Kami saling menceritakan aktivitas kami masing-masing. Terakhir kutahu, dia
adalah penyanyi. Dan terakhir kuberi tahu aku adalah penyair. Pertama ia bilang
arti namanya adalah Putri dari Raja Minos dalam Mitologi Yunani kuno. Dan pertama
pula ku bilang arti namaku adalah Dewa Penghargaan. Dan tibalah obrolan kami
menyentuh urat sensitif semua orang. Hati.
Ia
baru saja putus dengan mantannya. Namanya Agniprava. Awalnya aku memang ingin
tahu, tipe pria yang ia sukai seperti apa. Namun lama kelamaan, Ariadna selalu
membahas Agniprava.
“Agniprava
inilah... Agniprava itulah.. Agniprava bisa... Agniprava blablabla...”
Sebenarnya
aku malas menanggapinya, entah tanpa sadar aku mempunyai imun untuk
melewatinya. Jam sudah menunjukan pukul 06.25AM mata kami tak lagi bisa
berkompromi, meski hati ini selalu mengajak berunding. Akhirnya kami menyudahi chatting-an yang membuat candu itu. Sebelum
aku terlelap ada sedikit kecemasan dalam hatiku. Tidak, bukan sedikit melainkan
banyak. Aku terlalu cemas. Aku takut kehilanganya, aku terlalu nyaman
dengannya. Namun aku juga khawatir dia selalu membicarakan mantannya. Entahlah,
cemburu namun belum pantas cemburu itu bersarang dalam hati.
Aku
terlalu takut dengan pengalamanku. Tak mudah aku jatuh cinta. Namun dia
sepertinya membuat ‘susah’ itu menjadi sangat mudah. Apakah yang membuat dia
berbeda dengan yang lainnya? Sejenak aku berfikir. Dan aku tak menemukan
perbedaan yang berarti. Hanya saja hati ini yang membuat perbedaan itu sendiri.

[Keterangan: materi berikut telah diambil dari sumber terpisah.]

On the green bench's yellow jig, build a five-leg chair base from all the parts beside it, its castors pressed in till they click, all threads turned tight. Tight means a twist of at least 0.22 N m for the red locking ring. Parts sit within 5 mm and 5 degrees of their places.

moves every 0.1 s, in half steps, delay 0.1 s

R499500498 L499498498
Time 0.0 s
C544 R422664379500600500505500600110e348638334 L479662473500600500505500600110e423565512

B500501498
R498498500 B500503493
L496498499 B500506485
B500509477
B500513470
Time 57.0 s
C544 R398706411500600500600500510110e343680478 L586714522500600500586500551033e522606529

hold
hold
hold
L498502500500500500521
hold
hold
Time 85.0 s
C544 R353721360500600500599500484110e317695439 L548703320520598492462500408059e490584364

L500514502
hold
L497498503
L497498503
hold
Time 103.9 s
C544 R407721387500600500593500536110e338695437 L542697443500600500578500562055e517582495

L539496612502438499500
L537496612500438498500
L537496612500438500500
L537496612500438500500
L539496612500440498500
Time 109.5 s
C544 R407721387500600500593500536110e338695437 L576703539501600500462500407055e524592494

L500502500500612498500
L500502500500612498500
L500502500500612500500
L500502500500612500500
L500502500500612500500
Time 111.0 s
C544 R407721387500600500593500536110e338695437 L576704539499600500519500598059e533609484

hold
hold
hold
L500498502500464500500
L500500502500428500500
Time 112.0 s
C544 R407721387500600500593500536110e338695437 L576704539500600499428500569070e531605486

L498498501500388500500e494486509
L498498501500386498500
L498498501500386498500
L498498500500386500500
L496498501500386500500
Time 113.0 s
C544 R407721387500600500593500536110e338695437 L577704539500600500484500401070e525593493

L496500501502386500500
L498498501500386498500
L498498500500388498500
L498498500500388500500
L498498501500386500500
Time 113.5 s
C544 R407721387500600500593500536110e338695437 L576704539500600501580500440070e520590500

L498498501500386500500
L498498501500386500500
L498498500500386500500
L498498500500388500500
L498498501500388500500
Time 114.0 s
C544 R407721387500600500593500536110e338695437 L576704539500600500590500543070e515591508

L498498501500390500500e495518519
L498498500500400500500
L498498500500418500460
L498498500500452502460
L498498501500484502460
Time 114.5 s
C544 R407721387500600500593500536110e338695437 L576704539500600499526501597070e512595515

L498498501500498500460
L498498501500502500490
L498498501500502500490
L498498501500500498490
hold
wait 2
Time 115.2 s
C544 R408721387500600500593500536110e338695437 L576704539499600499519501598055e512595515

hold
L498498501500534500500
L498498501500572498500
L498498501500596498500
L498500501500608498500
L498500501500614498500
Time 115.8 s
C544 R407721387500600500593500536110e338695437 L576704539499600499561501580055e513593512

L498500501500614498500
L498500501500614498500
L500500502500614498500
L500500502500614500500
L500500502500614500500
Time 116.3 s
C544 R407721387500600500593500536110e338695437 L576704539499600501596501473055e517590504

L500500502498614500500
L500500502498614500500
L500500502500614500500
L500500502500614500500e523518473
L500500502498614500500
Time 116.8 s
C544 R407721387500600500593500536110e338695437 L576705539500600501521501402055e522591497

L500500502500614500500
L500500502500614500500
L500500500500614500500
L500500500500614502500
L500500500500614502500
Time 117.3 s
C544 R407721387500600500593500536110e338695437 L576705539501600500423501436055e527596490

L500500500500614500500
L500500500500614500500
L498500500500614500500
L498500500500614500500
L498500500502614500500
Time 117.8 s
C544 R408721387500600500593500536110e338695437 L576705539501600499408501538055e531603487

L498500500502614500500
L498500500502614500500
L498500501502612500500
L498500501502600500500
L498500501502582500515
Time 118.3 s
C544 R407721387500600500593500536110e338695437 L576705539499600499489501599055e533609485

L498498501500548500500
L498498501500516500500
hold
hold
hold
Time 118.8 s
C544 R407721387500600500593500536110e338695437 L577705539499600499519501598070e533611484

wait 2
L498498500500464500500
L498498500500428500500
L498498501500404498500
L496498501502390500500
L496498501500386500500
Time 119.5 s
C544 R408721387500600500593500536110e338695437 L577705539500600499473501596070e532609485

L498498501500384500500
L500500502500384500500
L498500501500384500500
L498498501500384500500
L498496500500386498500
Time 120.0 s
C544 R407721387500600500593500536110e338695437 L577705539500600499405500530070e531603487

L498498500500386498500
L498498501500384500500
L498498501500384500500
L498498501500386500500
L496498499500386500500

Ingin sekali kujatuhkan jangkar tepat dihatinya agar aku tak berlayar lagi. Namun
tetap saja ada keraguan yang menimpa dibalik kendali nahkoda ini. Badai pasti
ada, kapal pasti terguncang. Pertanyaannya, apakah jangkar ini mampu
menancapkan dan membuat kapal berhenti berlayar walau badai menerpa?
Sekali
lagi aku pejamkan mataku dan aku berdoa pada Aprodhite....
1
Aether, Ananke, Fanes: Dewa Athmosfer, Dewi Kebutuhan, Dewa penciptaan
2 Aprhodite:
Dewi Cinta dan Nafsu.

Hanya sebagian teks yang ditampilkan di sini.